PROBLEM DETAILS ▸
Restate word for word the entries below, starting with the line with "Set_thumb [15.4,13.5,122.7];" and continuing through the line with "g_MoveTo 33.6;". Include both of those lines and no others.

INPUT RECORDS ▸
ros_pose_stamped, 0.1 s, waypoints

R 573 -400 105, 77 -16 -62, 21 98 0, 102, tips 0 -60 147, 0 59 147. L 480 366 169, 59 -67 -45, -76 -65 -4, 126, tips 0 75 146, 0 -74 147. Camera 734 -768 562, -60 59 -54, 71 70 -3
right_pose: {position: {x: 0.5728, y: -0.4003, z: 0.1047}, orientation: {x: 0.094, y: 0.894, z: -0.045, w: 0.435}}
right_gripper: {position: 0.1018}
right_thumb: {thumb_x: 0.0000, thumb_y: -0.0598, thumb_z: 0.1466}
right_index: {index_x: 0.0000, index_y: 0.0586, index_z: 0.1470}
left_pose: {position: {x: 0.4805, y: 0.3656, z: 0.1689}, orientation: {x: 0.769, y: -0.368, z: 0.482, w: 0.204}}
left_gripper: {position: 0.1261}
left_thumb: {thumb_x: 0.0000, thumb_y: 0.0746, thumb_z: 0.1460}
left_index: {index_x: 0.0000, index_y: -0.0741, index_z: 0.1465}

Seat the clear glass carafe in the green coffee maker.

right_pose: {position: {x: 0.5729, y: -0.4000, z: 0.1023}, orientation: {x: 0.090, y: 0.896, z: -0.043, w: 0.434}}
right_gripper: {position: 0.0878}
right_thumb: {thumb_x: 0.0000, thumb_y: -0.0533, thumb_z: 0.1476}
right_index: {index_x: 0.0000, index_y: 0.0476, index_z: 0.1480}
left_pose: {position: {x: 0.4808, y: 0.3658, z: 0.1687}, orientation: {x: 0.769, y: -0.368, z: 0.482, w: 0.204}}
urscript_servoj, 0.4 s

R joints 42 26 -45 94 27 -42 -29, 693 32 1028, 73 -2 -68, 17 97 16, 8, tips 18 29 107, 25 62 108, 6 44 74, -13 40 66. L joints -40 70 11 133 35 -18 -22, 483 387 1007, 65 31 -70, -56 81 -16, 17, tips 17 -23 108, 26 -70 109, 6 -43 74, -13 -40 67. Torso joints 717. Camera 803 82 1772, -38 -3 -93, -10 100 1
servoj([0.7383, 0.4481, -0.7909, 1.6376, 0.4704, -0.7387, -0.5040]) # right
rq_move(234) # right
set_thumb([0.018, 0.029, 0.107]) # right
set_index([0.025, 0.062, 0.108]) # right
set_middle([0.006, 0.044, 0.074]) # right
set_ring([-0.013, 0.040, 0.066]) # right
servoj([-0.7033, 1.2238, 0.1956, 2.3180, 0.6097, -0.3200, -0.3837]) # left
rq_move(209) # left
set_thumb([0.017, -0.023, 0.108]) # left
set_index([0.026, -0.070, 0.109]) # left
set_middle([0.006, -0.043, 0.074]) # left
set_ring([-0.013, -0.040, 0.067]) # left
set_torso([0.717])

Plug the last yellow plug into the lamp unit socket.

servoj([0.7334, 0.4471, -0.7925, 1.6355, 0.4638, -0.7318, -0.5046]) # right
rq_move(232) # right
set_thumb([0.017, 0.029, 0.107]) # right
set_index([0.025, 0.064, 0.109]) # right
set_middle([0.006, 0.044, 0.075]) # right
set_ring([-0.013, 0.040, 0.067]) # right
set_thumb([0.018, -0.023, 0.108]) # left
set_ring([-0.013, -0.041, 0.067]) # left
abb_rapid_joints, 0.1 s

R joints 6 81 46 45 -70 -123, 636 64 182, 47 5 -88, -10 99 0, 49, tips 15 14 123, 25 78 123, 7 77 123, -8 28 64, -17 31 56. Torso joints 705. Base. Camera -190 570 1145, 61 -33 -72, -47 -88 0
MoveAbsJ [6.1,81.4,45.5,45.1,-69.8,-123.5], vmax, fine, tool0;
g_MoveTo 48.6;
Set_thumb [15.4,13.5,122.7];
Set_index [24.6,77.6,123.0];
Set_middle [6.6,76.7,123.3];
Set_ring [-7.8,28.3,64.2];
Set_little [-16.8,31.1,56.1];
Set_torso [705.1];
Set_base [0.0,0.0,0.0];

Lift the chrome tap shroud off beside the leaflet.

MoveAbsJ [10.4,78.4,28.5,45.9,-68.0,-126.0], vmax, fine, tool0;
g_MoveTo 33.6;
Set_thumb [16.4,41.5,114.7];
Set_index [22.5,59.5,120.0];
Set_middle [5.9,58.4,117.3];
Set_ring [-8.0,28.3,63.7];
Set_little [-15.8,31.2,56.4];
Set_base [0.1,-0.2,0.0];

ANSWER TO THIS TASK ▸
Set_thumb [15.4,13.5,122.7];
Set_index [24.6,77.6,123.0];
Set_middle [6.6,76.7,123.3];
Set_ring [-7.8,28.3,64.2];
Set_little [-16.8,31.1,56.1];
Set_torso [705.1];
Set_base [0.0,0.0,0.0];

Lift the chrome tap shroud off beside the leaflet.

MoveAbsJ [10.4,78.4,28.5,45.9,-68.0,-126.0], vmax, fine, tool0;
g_MoveTo 33.6;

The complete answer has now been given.